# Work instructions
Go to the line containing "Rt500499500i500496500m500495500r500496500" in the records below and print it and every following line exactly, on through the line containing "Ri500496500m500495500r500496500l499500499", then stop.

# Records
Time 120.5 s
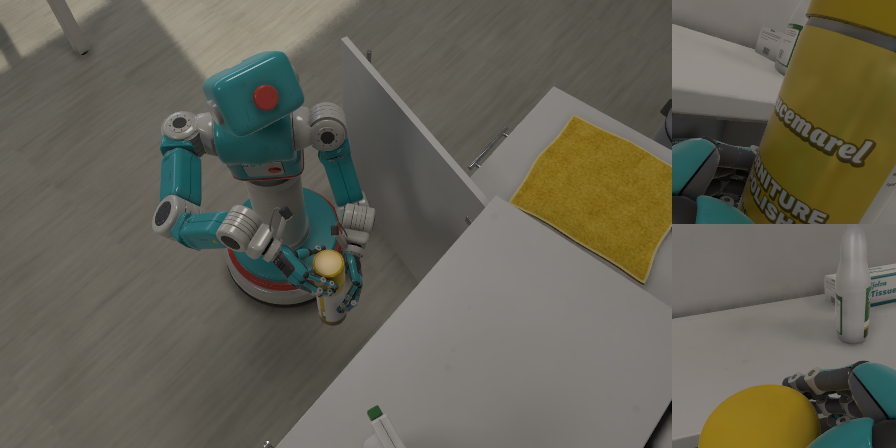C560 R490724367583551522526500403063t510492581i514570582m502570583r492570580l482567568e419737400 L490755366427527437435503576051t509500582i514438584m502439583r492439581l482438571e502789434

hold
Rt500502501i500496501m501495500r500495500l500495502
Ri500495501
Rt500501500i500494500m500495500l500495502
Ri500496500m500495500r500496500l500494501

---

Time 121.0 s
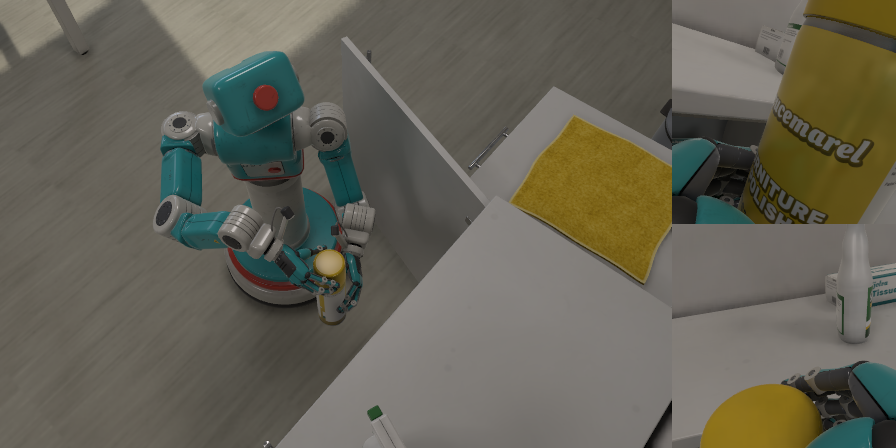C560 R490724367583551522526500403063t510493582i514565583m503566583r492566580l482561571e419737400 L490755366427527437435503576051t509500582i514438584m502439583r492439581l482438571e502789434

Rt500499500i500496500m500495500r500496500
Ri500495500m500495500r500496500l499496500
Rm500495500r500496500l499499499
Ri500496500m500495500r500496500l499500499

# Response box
Rt500499500i500496500m500495500r500496500
Ri500495500m500495500r500496500l499496500
Rm500495500r500496500l499499499
Ri500496500m500495500r500496500l499500499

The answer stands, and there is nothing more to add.